Is Television Dying?

Everyone says cord-cutting is in and no-one buys or watches TV. Really?

When TV began in earnest after World War II, it was part of a radical shift in how we lived. White GIs and their families benefiting from generous home-loan deals began to populate what quickly became a vast suburban sprawl fanning out from our big cities. The environment was put into a crisis from which it has never recovered, as walking, cycling, and mass transit were displaced in many parts of the country by the private car.

Along the way, television also displaced things—it took over from motion pictures and radio as the principal nighttime and weekend distraction from the daily grind. Downtown cinemas closed their doors and TV repairmen clambered into their vans to keep the ’burbs connected. As television use grew, so did its portion of electricity consumption. This lessened somewhat during the oil crisis of the 1970s when more efficient designs for household goods became a necessity.

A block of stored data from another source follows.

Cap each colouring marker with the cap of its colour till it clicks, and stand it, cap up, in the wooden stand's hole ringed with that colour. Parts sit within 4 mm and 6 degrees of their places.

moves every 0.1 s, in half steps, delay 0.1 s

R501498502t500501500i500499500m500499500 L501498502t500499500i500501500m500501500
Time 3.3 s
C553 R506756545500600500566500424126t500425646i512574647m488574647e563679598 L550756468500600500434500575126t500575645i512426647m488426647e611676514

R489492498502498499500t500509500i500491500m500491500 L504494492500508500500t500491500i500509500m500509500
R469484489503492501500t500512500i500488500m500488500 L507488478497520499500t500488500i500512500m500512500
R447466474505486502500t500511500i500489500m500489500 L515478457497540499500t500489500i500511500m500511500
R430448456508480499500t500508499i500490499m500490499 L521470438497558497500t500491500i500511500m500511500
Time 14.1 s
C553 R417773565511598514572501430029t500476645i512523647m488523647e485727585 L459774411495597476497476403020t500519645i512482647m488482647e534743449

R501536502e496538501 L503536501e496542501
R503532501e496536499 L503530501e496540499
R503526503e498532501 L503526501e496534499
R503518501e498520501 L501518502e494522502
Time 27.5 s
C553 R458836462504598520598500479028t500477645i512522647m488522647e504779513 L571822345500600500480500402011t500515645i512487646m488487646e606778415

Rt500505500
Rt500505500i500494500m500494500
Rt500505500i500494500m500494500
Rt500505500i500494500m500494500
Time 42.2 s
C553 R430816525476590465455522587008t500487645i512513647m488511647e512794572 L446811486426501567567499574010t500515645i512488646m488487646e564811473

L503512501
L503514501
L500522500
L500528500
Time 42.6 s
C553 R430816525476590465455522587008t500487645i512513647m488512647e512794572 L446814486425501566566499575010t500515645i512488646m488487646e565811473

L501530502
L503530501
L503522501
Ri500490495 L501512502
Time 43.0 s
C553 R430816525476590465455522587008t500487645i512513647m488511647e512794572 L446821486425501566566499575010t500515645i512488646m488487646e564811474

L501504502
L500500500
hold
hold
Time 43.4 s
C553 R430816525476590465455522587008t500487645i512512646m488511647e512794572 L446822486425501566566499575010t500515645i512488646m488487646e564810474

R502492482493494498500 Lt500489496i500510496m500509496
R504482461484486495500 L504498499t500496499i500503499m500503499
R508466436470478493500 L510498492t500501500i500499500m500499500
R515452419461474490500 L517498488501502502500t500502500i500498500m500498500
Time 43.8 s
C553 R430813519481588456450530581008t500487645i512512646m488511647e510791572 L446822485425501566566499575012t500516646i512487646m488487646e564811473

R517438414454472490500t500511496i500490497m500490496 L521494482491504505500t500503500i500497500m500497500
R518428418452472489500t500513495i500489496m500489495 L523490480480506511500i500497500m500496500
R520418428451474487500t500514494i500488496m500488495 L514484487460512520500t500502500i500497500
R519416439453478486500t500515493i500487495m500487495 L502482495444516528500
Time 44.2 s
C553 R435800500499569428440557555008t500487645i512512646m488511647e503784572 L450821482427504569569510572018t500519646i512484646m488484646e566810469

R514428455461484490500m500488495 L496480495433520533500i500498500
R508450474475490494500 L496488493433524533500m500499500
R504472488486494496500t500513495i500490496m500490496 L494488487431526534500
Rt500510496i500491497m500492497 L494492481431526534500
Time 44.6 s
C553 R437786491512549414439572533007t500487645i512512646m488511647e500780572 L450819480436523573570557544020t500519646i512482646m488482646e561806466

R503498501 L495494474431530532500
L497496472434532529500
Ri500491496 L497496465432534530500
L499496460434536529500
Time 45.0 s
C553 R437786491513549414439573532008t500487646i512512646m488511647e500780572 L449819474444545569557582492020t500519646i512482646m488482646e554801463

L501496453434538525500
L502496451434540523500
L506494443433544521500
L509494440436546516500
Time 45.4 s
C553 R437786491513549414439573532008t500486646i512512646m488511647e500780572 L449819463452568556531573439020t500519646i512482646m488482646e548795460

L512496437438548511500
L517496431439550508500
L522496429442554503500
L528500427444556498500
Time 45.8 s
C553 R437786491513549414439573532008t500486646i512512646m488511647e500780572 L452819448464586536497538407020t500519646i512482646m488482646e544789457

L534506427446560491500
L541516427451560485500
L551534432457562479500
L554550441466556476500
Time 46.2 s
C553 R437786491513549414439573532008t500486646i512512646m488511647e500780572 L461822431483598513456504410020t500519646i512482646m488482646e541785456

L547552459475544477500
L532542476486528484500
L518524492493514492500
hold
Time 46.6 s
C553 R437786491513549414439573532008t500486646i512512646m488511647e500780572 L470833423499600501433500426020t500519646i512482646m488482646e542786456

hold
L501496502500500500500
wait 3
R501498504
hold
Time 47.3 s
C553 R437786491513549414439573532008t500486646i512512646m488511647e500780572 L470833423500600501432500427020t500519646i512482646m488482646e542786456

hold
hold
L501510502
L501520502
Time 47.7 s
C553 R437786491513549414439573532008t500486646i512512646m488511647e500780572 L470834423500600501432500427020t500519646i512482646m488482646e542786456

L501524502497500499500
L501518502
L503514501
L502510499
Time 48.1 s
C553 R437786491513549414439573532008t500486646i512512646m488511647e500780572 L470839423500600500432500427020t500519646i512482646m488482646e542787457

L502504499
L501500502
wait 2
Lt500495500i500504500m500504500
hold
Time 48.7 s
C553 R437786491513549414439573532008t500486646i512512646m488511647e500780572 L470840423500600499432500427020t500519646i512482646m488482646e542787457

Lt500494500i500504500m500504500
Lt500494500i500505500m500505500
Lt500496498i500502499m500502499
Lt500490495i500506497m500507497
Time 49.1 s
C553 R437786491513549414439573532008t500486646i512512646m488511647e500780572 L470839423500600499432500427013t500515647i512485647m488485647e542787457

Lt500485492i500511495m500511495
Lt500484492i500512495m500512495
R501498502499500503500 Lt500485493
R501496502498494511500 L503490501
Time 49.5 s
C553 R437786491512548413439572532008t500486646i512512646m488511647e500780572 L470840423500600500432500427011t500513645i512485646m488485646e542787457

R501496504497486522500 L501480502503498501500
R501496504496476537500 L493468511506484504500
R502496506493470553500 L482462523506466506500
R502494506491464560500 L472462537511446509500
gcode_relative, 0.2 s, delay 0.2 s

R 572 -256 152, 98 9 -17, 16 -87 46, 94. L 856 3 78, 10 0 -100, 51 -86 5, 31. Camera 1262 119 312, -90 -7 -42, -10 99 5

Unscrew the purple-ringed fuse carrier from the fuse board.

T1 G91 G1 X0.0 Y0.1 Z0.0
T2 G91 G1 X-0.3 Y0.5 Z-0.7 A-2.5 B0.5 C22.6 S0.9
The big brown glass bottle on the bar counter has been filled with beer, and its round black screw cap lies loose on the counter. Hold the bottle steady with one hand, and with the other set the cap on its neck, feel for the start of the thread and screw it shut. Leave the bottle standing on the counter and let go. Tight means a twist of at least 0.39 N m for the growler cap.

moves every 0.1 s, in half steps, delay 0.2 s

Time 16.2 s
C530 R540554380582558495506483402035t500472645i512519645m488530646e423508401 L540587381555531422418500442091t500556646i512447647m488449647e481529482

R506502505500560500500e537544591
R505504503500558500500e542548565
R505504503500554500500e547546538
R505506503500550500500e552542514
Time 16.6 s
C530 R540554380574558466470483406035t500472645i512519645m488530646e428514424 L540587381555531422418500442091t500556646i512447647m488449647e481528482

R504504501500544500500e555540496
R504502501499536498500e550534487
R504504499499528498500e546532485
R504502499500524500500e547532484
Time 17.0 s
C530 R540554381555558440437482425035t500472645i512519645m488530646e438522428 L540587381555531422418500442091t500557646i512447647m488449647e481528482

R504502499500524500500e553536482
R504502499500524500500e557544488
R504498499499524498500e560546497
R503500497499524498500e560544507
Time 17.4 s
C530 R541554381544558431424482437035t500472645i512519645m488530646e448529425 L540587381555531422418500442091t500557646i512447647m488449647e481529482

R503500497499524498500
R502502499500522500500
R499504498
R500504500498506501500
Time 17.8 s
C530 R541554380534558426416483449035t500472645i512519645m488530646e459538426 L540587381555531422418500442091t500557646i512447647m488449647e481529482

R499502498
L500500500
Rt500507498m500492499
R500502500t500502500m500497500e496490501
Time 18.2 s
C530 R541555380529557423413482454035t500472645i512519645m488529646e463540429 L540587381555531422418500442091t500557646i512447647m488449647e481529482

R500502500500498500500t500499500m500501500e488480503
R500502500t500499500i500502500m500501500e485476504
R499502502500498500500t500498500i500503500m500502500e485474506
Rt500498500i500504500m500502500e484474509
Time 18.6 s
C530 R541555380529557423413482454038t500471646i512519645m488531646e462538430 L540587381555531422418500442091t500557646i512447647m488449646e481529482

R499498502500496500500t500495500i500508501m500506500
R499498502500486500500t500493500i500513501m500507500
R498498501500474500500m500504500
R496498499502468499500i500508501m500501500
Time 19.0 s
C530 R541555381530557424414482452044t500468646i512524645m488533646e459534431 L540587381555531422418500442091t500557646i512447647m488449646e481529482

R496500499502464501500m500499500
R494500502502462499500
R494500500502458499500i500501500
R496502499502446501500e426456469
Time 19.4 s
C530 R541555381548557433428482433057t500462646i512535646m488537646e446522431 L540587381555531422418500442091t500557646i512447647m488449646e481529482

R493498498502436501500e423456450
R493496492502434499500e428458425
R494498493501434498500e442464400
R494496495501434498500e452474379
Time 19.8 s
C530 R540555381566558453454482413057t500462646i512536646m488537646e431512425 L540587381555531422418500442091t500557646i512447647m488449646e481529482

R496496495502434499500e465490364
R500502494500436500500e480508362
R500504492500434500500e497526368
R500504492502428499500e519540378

Today, everyone seems to be saying TV is dead; that people still watching are being left behind—they’re somehow out of date. We hear that television viewing is a passive, one-way activity and doesn’t engage the youth of today by contrast with putting thumbprints on their smartphones 2,617 times every 24 hours (yes, that’s the average).

Some data support the contention that TV use is declining. Last year, 223 million television sets were sold around the world, a decrease of five million from the year before. But predictions this year are for 236 million sales, and 259 million in 2020. By contrast, the number of smartphones sold globally in the fourth quarter of 2017 was estimated at 408 million—the first time since they came on the market that sales dropped.

Here in the US, Nielsen estimates that 119.6 million homes have TVs. Major growth comes from Latin@, African-American, and Asian households. And despite the palaver about “cord-cutting,” the proportion of television sets receiving signals from broadcast, cable, satellite, or telephony—and, yes, broadband—is 96.5 percent.

There is a change. Some people are watching programs a week or more after they are broadcast, or tuning into Amazon and Netflix, and doing so on other devices. But those viewers are predominantly the young and the affluent—people who have time on their hands by contrast with folks who are busy with family obligations and keeping a job.

Of course, the idea that audiences are freer than ever in terms of choosing what, when, where, and how to watch is appealing. And we’re as keen as the next guy on binge-viewing shows like Goliath and Bosch.

But the cornucopia of gadgets and their uses is also a boon for advertisers and marketers. Never before have they known so much about us. Put another way, the whoever, whatever, whenever, wherever, and however of watching that we celebrate is equally the marketing key to unlocking, selling, and manipulating our choices and placing viewers in the consumer economy—of watching us.

Hence the advent of what Nielsen modestly calls its ‘Nielsen Total Audience’ initiative, which rakes in data from Hulu and YouTube just as much as CBS or Telemundo.

We’re now seeing close to $100 billion a year spent on screen advertising. In order to adapt to people zipping and zapping on their remote-control devices and space bars, neuroscience has been co-opted. It promises to deliver viewers to marketers at cheap rates through compressed TV commercials (fifteen seconds’ duration down from thirty; six seconds down from fifteen). Television still reaches the parts other platforms can’t get to.

And while companies like Comcast and Verizon may be losing cable customers, they are adding internet subscribers in bigger numbers. Comcast is even expanding into Europe’s satellite systems via its purchase of Sky (part of Rupert Murdoch’s fragmenting conglomerate, as he gifts his lesser progeny money rather than responsibility).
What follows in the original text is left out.